How make the input size for Multivariate time series data and use it for Conv1d?

Hi,
I am working on a times series classification. I want to do this classification using CNN.
My data has 25 features. The input size that I made is: [batch_size, time_stamp, number_of_features]–> [10, 1, 25].

1. my first question is: Do I make a correct input? I would like to extract features using CNN, however, I am not sure that I need to transpose my input to [batch_size, number_of_features, time_stamp]?

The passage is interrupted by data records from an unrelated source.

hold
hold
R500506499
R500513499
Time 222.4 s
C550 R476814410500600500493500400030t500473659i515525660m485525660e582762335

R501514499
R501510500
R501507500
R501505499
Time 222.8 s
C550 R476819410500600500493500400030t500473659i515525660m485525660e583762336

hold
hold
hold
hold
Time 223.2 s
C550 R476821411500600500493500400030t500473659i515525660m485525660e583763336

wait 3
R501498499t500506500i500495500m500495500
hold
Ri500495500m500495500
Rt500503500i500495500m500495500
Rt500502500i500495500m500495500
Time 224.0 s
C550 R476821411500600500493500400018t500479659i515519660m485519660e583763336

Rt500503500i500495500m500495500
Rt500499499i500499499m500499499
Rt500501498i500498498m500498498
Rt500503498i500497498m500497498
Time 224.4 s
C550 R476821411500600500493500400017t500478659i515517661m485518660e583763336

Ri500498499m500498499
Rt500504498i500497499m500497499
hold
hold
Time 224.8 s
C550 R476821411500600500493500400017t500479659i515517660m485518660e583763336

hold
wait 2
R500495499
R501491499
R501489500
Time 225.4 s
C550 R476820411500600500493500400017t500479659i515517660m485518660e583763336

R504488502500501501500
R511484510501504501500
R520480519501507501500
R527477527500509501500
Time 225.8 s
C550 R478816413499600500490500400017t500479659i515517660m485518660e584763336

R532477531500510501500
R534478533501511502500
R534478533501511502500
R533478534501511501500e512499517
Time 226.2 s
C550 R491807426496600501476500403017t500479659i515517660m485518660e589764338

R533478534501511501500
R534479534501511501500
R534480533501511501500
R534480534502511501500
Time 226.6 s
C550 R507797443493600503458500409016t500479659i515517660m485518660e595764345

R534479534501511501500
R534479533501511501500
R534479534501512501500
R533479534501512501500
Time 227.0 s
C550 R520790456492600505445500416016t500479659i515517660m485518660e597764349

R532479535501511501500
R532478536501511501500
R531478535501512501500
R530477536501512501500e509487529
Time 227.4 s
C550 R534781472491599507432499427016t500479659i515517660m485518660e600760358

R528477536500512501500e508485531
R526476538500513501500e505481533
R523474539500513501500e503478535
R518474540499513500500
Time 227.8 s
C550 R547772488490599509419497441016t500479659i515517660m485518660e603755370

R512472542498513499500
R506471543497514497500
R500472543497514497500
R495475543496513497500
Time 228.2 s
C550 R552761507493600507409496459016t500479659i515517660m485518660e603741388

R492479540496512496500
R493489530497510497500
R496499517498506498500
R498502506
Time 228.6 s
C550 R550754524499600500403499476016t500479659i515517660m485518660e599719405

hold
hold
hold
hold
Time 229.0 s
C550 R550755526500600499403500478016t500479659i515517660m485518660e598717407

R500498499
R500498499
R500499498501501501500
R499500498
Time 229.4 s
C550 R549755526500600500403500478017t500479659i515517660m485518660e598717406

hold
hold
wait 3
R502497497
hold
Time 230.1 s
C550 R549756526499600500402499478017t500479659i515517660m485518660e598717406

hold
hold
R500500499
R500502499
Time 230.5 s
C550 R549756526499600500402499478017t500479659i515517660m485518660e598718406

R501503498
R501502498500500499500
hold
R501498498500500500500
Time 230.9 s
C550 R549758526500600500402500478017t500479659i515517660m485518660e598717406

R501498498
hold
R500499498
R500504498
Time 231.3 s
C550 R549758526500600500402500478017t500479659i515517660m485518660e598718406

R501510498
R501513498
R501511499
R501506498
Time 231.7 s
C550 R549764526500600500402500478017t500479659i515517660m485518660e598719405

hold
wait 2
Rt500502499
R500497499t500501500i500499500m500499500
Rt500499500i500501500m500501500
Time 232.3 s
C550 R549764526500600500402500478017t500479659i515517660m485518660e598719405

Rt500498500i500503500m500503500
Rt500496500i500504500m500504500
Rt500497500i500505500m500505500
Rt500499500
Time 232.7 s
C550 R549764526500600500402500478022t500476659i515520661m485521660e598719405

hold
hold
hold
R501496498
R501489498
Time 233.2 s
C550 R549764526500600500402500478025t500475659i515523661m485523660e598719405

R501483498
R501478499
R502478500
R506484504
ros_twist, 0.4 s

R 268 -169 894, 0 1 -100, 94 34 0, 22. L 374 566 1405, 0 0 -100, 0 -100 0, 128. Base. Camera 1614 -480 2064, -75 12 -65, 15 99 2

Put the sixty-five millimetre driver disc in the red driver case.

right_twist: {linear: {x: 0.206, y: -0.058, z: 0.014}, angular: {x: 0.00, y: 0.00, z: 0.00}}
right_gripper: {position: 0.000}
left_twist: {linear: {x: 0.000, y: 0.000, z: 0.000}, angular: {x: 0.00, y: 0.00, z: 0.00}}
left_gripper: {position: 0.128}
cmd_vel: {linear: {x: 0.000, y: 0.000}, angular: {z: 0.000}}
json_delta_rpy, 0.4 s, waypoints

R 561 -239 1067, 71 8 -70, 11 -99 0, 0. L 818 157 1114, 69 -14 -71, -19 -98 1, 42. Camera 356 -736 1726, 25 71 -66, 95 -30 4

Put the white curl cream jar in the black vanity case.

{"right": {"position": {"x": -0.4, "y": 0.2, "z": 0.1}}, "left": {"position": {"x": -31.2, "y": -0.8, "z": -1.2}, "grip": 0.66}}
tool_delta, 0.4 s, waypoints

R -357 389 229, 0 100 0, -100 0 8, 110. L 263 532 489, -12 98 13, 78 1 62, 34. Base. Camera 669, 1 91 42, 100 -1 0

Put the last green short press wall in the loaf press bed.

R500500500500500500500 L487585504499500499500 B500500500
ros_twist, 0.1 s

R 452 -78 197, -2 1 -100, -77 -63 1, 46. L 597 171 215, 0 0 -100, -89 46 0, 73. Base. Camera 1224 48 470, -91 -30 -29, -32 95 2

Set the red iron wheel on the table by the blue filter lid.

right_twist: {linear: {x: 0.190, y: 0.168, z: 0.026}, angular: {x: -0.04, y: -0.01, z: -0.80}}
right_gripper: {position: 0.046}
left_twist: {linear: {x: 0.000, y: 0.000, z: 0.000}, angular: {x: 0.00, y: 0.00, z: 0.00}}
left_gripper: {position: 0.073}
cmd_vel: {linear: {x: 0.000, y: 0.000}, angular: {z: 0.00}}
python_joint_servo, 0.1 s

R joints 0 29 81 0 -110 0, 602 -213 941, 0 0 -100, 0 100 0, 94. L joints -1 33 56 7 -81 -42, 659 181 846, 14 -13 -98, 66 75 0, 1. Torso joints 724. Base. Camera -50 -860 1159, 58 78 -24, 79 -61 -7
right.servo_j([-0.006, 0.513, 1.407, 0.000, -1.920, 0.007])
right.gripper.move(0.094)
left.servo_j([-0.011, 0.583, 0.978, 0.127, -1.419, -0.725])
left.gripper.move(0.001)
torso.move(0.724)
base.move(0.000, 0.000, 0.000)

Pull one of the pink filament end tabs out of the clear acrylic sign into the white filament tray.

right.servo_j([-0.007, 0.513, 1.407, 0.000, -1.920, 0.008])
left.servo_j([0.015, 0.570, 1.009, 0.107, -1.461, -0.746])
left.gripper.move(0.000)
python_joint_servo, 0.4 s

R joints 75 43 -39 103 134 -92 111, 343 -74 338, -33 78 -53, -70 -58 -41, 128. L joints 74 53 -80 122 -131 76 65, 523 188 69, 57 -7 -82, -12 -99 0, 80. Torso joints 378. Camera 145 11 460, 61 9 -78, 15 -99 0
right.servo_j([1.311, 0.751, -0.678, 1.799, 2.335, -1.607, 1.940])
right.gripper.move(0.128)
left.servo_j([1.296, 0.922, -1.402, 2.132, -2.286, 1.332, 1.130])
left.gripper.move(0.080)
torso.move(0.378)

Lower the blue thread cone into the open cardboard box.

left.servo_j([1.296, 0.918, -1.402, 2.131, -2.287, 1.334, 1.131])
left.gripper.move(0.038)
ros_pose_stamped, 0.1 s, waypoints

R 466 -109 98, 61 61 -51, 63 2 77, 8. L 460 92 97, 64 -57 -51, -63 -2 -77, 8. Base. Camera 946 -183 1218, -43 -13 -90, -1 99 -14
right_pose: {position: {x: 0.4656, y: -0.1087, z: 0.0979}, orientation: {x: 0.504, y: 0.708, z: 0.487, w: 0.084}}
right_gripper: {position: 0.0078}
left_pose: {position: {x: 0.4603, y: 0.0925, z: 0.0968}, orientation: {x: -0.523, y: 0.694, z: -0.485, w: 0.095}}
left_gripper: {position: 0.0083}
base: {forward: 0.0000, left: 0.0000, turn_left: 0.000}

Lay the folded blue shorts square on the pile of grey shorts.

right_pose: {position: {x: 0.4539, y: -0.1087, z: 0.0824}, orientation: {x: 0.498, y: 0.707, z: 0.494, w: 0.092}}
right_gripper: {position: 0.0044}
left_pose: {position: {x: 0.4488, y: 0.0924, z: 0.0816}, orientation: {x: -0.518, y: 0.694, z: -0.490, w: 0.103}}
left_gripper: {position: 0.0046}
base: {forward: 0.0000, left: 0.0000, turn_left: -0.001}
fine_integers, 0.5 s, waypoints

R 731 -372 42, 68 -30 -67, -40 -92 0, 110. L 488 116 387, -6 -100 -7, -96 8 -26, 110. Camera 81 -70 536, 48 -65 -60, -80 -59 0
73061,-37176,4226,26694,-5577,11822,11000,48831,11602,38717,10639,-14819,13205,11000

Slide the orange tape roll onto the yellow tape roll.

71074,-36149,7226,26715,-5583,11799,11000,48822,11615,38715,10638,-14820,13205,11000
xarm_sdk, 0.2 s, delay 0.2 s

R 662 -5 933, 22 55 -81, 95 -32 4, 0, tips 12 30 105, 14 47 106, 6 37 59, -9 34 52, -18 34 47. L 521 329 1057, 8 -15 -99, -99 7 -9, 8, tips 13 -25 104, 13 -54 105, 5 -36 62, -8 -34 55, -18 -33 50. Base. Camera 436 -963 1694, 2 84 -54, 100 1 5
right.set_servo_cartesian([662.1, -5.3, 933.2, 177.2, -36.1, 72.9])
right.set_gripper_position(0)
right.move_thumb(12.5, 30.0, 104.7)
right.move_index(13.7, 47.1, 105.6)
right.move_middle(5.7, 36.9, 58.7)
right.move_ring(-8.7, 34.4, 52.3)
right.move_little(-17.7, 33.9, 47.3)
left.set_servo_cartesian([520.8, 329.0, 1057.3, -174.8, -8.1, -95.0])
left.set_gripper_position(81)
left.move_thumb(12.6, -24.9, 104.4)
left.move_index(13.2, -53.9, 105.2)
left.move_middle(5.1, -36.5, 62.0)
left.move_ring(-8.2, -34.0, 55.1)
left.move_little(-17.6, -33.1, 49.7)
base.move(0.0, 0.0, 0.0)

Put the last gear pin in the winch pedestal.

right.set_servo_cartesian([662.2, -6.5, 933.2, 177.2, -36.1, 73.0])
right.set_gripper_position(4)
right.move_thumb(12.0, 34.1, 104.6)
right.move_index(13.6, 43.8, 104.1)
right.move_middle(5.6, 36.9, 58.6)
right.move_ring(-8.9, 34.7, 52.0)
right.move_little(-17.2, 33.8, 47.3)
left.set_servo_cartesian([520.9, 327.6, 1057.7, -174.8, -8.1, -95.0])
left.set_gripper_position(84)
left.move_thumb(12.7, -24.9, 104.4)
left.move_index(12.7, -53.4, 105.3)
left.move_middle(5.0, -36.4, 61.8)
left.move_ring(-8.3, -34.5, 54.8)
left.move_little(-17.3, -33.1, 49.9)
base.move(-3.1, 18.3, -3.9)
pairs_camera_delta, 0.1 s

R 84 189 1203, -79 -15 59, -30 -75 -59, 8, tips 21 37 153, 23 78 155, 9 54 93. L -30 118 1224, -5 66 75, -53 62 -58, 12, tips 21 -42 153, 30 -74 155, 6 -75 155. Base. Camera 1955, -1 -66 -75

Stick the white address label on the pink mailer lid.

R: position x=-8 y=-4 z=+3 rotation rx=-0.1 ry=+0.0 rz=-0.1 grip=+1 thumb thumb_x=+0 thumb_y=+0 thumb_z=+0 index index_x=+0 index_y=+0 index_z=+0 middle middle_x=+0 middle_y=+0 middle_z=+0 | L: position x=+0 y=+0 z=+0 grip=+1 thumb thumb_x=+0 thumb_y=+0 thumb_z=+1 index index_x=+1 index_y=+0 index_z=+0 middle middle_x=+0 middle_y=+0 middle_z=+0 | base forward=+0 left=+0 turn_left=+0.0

2. Assuming the input with dimension [batch_size, time_stamp, number_of_features]
   I made the CNN as follows:

 class CNN(nn.Module):
    def __init__(self):
        super(CNN, self).__init__()
        self.conv1 = nn.Conv1d(in_channels =1, out_channels = 32, kernel_size =3, stride=1, padding =1 )
        self.relu = nn.ReLU()

        self.maxpool = nn.MaxPool1d(2) #output 25/2 = 12
        self.dropout = nn.Dropout(0.25)

        self.conv2 = nn.Conv1d(in_channels =32, out_channels = 12, kernel_size =3, stride=1, padding =1 )
        self.batchnormal = nn.BatchNorm1d(12)
        self.relu = nn.ReLU()
        self.maxpool = nn.MaxPool1d(2) #output 25/2 = 5
        # 5*12
#         self.flat = nn.Flatten()
        self.fc1 = nn.Linear(72, 32)
        self.dropout = nn.Dropout(0.1)
        self.fc2 = nn.Linear(32, 1)
        self.sigmoid =nn.Sigmoid()
    def forward(self, x):
        print(x.shape)
        out = self.conv1(x)
        out = self.relu(out)
        out = self.maxpool(out)
        out = self.dropout(out)
        out =self.conv2(out)
        out = self.batchnormal(out)
        out = self.relu(out)
        out = self.maxpool(out)
        out = out.view(-1,72)
        print(out.shape)
        out = self.fc1(out)
        out = self.dropout(out)
        out = self.fc2 (out)
        print(out.shape)
        out = self.sigmoid(out)
        return out 

do I apply my Conv1d correctly?
As I explained in (1) I wan to use CNN to extract features.

P.S.
for testing the CNN you can use this code:

a= torch.rand(10,1,25)
print(a.shape)
traget = torch.empty(10, 1).uniform_(0, 1)
target = torch.bernoulli(target)
print(target.shape)
model = CNN()
out = model(a)
print(ou.shape)

I really appreciate any help!!

nn.Conv1d expects an input in the shape [batch_size, channels, temp_dim] where each kernel will “slide” in the temp_dim.
This is comparable to an nn.Conv2d layer which “slides” in the spatial dimensions height and width in an input of [batch_size, channels, height, width].
Based on your explanation, I would thus think that an input in the shape [batch_size, nb_features, time_stamp] would be the correct approach.

Many Thanks @ptrblck for your support!

I got confused as I want to extract features from my 25 features.
In cov2d, features are in height and width, and the channel is for the colors.
In my case, if I consider [batch_size, nb_features, time_stamp], Conv1d will slide on time_stamp (I will consider 1, a row of my data) which is not my features, and nb_features would be my channels. did I understand it correctly? if yes so how I can interpret that the conv1d will go through my features?

If you want to slide through the “feature” dimension, you could of course move nb_features to dim2.
However, this would mean that time_stamp is used in dim1, so the channel dimension, is thus fixed, and you won’t be able to change the sequence length.
In this use case the nb_features can change in their size since the kernel is sliding in this dimension.
I’m not familiar with your use case, but if this uncommon approach sounds right, then go for it

@ptrblck, sorry for my late response, and thanks for sharing the details!

My use case is doing classification on multivariate time series data. So whatever time window I have, I will reshape my data points and make an array. Let’s say I have a tensor of (1, 3, 25) (which is for t times stamp each with 25 features) it will reshape to (1,75).
I use CNN to classify my binary labels.

This StackOverflow helped me understand the dimension for Con1D
It may help others with the same confusion regarding the Con1D dimension.